Worldwide, earlier SARS-CoV-2 infections have not only been found in human cases, but also, studies of wastewater have shown that SARS-CoV-2 infections may have existed much earlier than the first reported human cases. The Italian Istituto Superiore di Sanità announced that SARS-CoV-2 was identified in wastewater samples collected in northern Italian cities Milan and Turin on December 18, 2019 — more than two months before the first local case of COVID-19 in the country (33). The Federal University of Santa Catarina in Brazil published a paper in which researchers detected SARS-CoV-2 RNA in human sewage samples collected in Florianópolis, Brazil on November 27, 2019, about three months before the first case of COVID-19 was reported in Brazil (34). Similarly, an investigation in Spain found that SARS-CoV-2 was detected in a frozen wastewater sample collected from a wastewater treatment plant in Barcelona on January 15, 2020, which was 41 days before the first confirmed case was reported in Spain (35).
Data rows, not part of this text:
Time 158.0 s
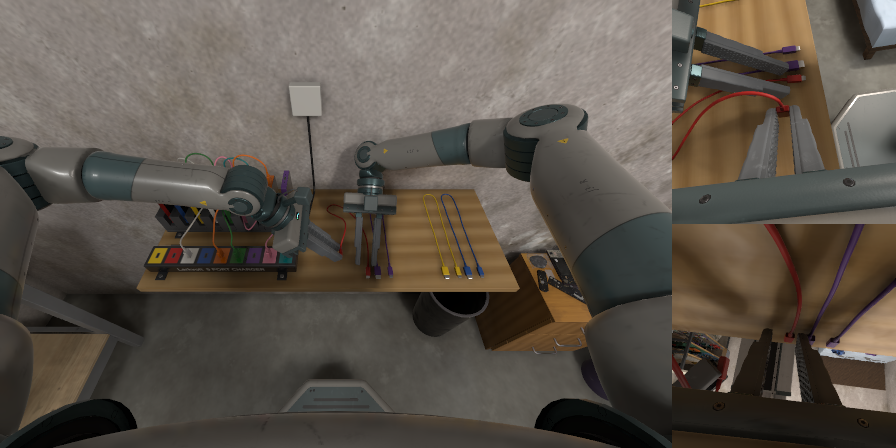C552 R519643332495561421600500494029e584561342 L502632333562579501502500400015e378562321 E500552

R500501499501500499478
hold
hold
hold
Tracing the origin of a virus is scientific work, and solid conclusions only result from an enormous amount of effort, patience, global cooperation, some luck, and possibly decades of continuous research (36). There are common phenomena seen during the process of back-tracing a virus, including that transmission of a new pathogen is often greater in dense populations than in sparse populations. Therefore, emergence of major, new infectious diseases correlate strongly with human population density. Disease emergence is driven by the diagnostic ability of local doctors, the research capacity of scientists, the surveillance capabilities of local government, and the willingness to share information.
HIV was first reported in the United States in 1981 and has been traced back to Kinshasa in 1908. HCoV-HKU1 was first identified in Hong Kong SAR, China in 2004 and has been traced back to Brazil in 1995. SFTSV was first discovered in Henan Province, China in 2009 and has been traced back to Jiangsu Province, China in 1996. MERS-CoV was first reported in Saudi Arabia in 2012 and has been traced back to Somalia in 1983. Now, there is a growing number of clues, reports, and studies indicating that COVID-19 outbreaks occurred in multiple locations around the world before 2020. We should be inspired by the origin studies of previous viruses and carry out global cooperation to test more samples from patients that had COVID-19 symptoms, more environmental samples, and more susceptible-animal samples on larger spans of time and space.